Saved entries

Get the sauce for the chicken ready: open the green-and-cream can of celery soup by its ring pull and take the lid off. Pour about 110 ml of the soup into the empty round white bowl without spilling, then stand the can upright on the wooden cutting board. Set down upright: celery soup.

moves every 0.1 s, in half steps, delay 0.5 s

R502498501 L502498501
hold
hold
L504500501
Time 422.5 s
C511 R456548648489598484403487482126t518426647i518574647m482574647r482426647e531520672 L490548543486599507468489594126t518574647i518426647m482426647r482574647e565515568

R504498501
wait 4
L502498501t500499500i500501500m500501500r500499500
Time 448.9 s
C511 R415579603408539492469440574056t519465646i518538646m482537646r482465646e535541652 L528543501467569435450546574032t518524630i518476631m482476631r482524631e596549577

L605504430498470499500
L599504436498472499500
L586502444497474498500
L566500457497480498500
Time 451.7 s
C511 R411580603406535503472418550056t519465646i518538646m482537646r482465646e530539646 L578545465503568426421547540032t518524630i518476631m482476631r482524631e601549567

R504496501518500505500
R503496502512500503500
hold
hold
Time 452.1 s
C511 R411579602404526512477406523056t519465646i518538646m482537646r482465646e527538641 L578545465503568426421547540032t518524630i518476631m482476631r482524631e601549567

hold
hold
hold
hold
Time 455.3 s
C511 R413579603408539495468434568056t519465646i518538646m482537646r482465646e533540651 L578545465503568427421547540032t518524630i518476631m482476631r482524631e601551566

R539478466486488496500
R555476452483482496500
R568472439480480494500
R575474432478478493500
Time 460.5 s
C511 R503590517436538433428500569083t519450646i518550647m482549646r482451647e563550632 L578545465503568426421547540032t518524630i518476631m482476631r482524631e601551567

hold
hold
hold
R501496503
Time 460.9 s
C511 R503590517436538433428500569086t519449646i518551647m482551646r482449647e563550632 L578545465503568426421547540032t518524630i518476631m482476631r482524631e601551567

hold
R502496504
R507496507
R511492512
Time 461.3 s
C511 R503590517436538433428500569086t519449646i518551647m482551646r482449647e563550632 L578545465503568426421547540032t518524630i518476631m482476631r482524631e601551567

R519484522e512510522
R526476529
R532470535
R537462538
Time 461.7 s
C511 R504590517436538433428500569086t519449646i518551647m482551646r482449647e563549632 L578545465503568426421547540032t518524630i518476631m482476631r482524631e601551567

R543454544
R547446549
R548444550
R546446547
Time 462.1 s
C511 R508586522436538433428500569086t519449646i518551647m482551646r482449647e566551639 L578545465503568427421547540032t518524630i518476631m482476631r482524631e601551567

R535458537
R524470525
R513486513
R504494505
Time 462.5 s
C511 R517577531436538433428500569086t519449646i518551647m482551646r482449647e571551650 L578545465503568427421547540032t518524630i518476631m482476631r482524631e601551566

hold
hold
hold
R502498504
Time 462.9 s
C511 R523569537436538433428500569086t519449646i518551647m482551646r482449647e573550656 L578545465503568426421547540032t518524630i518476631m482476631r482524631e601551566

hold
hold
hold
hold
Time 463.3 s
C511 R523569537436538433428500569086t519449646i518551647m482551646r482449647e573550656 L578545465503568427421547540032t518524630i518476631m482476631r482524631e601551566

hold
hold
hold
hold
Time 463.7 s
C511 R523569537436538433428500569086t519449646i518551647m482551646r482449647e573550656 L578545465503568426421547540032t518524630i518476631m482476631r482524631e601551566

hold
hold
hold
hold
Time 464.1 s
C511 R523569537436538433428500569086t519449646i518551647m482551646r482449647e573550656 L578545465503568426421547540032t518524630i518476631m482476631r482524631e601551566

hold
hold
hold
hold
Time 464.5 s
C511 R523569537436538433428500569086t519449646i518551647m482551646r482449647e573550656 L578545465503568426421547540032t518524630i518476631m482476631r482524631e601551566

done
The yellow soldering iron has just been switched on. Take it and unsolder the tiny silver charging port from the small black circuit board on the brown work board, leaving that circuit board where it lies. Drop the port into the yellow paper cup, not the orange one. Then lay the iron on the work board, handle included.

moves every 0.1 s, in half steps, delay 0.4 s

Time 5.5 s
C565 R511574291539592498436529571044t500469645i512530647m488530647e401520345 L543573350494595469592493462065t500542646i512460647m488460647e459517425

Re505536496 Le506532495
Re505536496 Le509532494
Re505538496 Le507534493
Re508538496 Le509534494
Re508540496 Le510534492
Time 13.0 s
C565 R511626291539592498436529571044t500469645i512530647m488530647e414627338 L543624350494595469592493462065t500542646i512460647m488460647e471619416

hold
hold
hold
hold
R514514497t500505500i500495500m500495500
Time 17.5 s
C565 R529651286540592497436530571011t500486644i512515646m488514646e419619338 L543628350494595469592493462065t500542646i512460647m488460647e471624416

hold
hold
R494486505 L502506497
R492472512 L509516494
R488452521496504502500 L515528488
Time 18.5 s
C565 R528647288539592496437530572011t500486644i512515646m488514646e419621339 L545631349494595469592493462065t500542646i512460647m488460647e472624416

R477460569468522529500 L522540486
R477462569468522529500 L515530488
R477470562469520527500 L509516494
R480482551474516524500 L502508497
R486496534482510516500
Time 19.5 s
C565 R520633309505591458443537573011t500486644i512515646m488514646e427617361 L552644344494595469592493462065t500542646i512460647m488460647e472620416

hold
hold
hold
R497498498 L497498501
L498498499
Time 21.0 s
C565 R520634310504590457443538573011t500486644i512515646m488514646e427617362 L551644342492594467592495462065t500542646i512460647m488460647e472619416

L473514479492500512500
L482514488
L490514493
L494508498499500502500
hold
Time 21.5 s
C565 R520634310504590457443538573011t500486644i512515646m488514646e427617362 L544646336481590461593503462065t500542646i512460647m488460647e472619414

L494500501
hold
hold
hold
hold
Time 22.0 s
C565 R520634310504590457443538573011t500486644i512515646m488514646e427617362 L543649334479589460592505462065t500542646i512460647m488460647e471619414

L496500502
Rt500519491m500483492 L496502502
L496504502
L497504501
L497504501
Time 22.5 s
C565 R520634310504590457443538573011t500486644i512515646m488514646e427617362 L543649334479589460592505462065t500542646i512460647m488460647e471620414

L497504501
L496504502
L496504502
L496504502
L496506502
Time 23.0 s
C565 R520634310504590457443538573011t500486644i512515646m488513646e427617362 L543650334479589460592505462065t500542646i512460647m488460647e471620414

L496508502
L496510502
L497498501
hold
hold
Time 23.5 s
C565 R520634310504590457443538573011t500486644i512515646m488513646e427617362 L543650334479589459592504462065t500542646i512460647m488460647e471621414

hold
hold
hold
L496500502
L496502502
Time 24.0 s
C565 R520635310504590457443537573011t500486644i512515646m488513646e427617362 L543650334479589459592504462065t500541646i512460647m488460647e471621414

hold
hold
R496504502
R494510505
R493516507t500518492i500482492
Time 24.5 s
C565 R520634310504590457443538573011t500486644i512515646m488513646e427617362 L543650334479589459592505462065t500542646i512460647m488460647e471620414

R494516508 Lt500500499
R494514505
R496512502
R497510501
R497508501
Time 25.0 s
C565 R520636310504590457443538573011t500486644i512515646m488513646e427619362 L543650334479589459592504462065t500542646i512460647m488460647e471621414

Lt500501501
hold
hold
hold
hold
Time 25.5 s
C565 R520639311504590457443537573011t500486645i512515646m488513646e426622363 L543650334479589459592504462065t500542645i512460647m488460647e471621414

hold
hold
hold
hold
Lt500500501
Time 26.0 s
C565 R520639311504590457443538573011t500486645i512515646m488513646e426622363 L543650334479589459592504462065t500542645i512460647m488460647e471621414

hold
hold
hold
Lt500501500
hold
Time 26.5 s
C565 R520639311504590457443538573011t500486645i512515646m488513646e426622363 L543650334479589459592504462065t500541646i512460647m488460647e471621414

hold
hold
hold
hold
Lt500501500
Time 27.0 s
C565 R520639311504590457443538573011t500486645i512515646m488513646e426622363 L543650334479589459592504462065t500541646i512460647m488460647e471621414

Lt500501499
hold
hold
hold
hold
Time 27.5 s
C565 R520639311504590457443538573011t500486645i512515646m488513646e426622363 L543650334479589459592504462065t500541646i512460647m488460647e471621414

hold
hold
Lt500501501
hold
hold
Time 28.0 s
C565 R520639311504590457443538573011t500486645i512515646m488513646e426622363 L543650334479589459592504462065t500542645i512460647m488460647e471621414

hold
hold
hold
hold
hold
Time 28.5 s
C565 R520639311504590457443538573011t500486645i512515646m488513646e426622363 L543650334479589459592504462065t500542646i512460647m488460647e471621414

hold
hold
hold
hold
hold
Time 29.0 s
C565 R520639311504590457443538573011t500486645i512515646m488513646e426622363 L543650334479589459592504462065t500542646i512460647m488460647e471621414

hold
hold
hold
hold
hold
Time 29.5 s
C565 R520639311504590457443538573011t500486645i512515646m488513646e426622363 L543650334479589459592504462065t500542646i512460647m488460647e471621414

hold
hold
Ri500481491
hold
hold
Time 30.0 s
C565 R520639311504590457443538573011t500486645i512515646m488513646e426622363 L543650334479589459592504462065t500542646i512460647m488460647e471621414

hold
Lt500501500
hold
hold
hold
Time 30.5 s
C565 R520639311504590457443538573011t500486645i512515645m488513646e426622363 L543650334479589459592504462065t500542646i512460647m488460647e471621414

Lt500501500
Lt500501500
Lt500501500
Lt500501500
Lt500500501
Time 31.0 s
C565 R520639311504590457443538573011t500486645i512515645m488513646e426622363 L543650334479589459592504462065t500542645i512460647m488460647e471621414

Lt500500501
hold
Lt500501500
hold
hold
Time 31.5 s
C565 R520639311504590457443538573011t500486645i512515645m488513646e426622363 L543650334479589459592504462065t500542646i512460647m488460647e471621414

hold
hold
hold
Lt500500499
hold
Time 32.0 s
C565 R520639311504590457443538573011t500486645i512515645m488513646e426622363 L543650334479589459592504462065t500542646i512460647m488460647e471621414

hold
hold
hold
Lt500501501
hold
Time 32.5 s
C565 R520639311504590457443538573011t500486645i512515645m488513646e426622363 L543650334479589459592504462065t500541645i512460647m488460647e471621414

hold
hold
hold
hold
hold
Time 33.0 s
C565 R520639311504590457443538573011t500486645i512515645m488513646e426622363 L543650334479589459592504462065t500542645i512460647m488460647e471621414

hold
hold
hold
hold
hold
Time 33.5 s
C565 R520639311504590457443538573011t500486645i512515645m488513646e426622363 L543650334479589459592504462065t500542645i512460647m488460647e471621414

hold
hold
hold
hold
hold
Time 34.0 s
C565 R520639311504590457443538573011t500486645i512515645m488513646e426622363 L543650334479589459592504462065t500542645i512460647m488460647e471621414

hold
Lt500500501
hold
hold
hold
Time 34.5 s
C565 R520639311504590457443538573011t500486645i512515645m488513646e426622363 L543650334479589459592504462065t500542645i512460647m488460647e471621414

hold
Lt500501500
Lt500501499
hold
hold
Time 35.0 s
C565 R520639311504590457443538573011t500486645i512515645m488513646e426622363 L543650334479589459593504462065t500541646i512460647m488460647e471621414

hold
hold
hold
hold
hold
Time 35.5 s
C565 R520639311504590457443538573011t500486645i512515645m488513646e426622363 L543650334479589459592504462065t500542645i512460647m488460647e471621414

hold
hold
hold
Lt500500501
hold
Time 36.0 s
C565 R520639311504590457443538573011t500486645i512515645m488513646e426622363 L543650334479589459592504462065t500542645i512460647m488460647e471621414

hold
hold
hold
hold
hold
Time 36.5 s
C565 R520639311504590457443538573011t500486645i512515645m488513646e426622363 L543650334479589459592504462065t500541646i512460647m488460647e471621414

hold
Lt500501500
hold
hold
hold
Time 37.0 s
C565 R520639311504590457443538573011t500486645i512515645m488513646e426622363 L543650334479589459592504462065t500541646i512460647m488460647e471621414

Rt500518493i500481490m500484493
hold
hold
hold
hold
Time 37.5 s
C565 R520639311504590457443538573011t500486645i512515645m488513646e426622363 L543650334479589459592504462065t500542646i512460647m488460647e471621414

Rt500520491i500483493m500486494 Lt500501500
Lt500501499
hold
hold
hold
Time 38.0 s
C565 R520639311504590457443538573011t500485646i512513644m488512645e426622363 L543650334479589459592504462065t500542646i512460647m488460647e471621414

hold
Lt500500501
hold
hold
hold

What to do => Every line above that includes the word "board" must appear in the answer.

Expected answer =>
Get the sauce for the chicken ready: open the green-and-cream can of celery soup by its ring pull and take the lid off. Pour about 110 ml of the soup into the empty round white bowl without spilling, then stand the can upright on the wooden cutting board. Set down upright: celery soup.
The yellow soldering iron has just been switched on. Take it and unsolder the tiny silver charging port from the small black circuit board on the brown work board, leaving that circuit board where it lies. Drop the port into the yellow paper cup, not the orange one. Then lay the iron on the work board, handle included.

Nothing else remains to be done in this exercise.